A report recently released by Goldman Sachs pointed out that the global memory market will experience one of the most serious supply shortages in history from 2026 to 2027, with the supply and demand gaps in the three major categories of DRAM, NAND and HBM all expanding significantly.Among them, the DRAM gap in 2026 will be the highest in 15 years, and the NAND shortage will also reach a historical high. Even if the demand for consumer electronics drops sharply, the crazy devouring power of the server market will still maintain a tense situation.

In terms of DRAM, Goldman Sachs predicts that the supply shortage of DRAM will reach 4.9% and 2.5% in 2026 and 2027, far exceeding the previous expectations of 3.3% and 1.1%. The supply shortage in 2026 will be the most serious in the past 15 years.

The main reason is the explosive growth of server demand. Goldman Sachs has raised its forecast for server DRAM (excluding HBM) demand by 6%/10% in 2026/2027, which is expected to reach 39% and 22% respectively.

If HBM is included, server-related DRAM demand will account for 53% and 57% of the total global demand.

The NAND market is also not optimistic. It is expected that NAND supply will exceed demand by 4.2%/2.1% in 2026/2027. This will be one of the largest shortages in the history of the NAND industry.

The demand for enterprise-level SSD is the main reason. Goldman Sachs has raised its forecast for enterprise-level SSD demand by 14%/14% in 2026/2027, with the growth rate expected to reach 58%/23%, and its share of global NAND demand will rise to 36%/39%.

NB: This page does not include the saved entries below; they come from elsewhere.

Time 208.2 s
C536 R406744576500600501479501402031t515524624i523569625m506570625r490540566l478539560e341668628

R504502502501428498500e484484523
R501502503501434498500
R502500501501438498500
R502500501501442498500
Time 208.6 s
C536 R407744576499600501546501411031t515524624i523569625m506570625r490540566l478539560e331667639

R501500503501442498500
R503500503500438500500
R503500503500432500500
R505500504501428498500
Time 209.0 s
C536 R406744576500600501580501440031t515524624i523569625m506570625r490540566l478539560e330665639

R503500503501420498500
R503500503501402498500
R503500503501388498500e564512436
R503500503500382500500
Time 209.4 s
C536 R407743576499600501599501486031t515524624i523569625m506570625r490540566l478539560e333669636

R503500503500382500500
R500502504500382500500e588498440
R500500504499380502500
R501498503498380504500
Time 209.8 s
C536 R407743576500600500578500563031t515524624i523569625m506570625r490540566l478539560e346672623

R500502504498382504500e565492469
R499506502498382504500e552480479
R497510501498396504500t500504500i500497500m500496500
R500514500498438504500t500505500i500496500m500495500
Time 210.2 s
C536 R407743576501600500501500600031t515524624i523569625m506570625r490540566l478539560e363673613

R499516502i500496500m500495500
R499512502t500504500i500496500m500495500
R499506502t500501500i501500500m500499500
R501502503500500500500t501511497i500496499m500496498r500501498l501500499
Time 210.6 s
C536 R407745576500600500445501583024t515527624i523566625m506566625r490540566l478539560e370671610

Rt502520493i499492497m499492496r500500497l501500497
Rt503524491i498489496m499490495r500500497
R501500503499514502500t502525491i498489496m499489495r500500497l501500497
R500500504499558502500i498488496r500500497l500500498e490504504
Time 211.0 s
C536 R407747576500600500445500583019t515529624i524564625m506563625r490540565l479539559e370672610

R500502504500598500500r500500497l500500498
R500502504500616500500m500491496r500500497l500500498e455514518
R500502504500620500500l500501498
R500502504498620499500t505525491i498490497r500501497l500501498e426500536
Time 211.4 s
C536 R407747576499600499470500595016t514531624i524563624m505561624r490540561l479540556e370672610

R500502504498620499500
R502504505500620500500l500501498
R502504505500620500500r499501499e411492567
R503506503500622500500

As for the mobile and PC sides, mobile NAND demand is expected to see zero growth for the first time in 2026, and the PC side is also expected to see zero growth in 2026, both reaching historically low levels.

As for HBM, which is indispensable in the AI ​​field, Goldman Sachs has raised its market size to US$75 billion in 2027. Although Samsung and SK Hynix have expanded production at full speed, they still cannot keep up with the growth rate of demand for GPU and ASIC chips.The supply-demand gap is expected to remain high at 5.1% and 4.0% in the past two years.